In the case of joint holders, signature of any one holder will be sufficient, but the names of all the joint holders should be stated. The vote of the senior holder (according to the order in which the names stand in the register of members in respect of the holding) who tenders a vote in person or by proxy will be accepted to the exclusion of the vote(s) of the other joint holder(s).

8.

Completion and return of a form of proxy will not preclude a member from attending, speaking and voting at the meeting or any adjournment thereof in person. If a proxy is appointed and the member attends the meeting in person, the proxy appointment will automatically be terminated.

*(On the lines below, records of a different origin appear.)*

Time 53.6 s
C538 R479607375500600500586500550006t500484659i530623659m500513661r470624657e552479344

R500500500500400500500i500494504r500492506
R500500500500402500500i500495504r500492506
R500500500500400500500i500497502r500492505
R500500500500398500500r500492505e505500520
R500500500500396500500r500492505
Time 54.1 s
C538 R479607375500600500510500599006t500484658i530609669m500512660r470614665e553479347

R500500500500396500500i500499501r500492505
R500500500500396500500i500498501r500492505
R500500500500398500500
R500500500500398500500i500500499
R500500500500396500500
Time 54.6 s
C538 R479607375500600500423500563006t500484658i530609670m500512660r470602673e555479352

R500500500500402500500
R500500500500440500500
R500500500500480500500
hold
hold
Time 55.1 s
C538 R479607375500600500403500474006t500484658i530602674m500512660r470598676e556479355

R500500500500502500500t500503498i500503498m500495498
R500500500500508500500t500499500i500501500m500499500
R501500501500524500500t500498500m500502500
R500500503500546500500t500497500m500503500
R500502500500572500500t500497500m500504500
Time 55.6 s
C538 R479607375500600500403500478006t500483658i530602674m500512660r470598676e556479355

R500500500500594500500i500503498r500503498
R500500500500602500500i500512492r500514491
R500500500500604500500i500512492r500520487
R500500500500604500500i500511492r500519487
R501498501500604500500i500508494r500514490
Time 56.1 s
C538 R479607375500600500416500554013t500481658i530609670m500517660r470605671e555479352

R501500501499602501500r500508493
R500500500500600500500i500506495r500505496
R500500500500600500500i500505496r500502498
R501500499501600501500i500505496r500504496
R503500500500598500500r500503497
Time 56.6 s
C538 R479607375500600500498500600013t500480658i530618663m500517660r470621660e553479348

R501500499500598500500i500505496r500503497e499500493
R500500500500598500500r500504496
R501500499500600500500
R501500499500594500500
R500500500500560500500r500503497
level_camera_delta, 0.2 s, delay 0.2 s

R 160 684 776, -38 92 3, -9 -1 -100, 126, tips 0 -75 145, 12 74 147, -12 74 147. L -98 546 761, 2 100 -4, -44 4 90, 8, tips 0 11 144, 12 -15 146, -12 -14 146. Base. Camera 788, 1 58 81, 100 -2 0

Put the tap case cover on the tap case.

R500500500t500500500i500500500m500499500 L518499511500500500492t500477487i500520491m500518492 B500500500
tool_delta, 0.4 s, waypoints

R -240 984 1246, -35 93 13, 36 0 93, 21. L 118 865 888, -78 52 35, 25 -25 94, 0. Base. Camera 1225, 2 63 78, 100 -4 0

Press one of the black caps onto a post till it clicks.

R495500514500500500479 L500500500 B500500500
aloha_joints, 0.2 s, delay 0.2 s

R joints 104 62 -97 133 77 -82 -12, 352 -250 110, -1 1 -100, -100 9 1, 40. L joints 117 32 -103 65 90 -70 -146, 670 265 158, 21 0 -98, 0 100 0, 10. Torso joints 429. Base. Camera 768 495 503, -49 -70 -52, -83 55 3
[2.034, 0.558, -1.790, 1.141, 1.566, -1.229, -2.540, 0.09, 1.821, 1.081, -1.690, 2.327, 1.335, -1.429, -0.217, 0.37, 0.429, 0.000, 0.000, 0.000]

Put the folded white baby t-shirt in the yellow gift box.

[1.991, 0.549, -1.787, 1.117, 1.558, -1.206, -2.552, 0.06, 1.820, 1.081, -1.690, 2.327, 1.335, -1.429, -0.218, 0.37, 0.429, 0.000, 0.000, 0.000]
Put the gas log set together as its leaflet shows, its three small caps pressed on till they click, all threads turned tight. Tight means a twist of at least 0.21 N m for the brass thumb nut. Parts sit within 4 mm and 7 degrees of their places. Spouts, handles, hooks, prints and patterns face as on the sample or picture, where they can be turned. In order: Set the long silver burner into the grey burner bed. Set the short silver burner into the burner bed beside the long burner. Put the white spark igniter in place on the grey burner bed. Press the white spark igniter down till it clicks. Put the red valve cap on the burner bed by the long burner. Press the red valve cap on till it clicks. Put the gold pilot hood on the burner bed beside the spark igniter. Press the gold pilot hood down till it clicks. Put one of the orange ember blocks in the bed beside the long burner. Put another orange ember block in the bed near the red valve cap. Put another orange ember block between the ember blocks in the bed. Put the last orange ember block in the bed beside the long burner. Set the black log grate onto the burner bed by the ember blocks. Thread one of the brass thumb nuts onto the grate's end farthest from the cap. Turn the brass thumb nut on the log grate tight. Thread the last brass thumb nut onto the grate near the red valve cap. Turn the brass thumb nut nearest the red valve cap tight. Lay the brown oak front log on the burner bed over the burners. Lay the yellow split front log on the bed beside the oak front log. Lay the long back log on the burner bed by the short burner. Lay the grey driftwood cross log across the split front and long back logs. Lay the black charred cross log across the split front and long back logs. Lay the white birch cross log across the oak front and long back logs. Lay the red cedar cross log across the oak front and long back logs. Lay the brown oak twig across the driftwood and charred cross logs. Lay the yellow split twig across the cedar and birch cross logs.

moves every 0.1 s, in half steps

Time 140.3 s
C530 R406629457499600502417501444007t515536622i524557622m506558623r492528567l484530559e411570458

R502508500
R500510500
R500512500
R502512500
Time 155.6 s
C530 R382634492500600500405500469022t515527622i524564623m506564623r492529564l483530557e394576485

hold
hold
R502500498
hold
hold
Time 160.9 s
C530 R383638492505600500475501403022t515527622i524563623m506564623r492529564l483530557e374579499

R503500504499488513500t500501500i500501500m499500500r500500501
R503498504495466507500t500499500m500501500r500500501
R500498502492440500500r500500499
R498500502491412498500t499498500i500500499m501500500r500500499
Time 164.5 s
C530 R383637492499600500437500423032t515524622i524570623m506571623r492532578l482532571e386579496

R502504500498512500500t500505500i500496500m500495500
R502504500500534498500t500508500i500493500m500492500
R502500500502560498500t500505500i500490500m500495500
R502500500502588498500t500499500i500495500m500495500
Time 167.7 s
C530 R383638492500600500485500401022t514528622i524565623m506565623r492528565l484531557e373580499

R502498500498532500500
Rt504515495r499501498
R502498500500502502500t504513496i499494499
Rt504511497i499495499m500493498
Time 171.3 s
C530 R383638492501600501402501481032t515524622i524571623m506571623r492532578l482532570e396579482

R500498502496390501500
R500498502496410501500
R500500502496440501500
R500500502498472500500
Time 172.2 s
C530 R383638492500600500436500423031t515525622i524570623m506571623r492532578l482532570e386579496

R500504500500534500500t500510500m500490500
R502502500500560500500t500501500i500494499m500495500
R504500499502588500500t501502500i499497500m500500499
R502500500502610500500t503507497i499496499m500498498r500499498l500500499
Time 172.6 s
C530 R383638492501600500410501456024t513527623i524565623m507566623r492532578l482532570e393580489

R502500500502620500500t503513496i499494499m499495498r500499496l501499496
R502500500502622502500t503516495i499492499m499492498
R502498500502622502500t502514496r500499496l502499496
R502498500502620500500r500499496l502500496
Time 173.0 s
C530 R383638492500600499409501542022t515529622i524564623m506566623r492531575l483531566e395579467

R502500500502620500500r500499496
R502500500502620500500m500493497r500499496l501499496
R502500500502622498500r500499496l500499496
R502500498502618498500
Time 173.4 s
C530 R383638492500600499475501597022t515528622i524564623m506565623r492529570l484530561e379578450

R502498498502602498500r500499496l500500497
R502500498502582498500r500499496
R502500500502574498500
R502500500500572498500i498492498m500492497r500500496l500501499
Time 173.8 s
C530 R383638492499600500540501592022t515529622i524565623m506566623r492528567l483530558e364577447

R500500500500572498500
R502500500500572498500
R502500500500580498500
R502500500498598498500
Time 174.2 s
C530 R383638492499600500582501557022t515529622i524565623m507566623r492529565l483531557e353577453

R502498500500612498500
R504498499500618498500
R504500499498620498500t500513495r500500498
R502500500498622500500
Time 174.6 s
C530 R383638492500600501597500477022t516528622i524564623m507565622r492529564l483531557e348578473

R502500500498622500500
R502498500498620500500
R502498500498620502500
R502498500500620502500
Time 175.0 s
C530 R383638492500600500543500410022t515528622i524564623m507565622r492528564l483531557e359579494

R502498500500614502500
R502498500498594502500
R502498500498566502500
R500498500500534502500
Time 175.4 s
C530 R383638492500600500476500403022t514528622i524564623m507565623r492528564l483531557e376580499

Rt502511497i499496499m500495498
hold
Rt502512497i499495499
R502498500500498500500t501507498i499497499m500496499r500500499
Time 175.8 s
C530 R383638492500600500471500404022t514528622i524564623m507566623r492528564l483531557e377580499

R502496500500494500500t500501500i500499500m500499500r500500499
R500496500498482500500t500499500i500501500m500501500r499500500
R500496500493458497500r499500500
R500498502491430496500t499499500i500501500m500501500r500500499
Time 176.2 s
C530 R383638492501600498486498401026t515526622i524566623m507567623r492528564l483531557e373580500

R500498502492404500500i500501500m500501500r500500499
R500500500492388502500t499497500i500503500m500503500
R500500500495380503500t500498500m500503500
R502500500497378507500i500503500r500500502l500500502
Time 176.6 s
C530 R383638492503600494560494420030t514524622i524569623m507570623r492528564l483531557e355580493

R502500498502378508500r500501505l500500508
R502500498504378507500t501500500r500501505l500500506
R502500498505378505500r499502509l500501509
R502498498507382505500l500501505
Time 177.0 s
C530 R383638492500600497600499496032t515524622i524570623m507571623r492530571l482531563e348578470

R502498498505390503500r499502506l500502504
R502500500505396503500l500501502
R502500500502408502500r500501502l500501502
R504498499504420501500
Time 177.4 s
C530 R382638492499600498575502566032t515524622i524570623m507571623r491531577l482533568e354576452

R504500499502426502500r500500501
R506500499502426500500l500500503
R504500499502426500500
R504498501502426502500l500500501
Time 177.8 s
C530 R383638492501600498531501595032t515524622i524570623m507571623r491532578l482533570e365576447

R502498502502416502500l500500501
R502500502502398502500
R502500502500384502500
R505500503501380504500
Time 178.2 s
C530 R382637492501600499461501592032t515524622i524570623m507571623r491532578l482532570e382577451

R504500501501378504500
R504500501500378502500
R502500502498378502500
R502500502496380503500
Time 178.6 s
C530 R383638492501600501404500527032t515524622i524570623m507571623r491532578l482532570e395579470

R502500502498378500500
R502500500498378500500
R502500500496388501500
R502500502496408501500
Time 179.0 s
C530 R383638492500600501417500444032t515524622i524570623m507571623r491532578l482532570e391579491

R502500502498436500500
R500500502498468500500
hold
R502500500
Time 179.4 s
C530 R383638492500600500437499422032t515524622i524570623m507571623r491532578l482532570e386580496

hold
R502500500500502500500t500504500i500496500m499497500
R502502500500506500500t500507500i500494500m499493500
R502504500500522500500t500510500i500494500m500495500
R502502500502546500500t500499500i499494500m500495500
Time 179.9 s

Address for lodgment of Proxies:

Equiniti

Aspect House

Spencer Road

Lancing

West Sussex

United Kingdom

BN99 6DA

Unless instructed otherwise or revoked as described in the Proxy Statement, proxies already received with a vote “FOR”, will be voted for “1 Year” as recommended by the Company. If a shareholder’s shares or ADSs are held in the name of a broker or nominee, such stockholder must follow the instructions of its broker or nominee to revoke a previously given proxy.

Except as described herein, this Proxy Supplement does not modify, amend, supplement, or otherwise affect the Proxy Statement.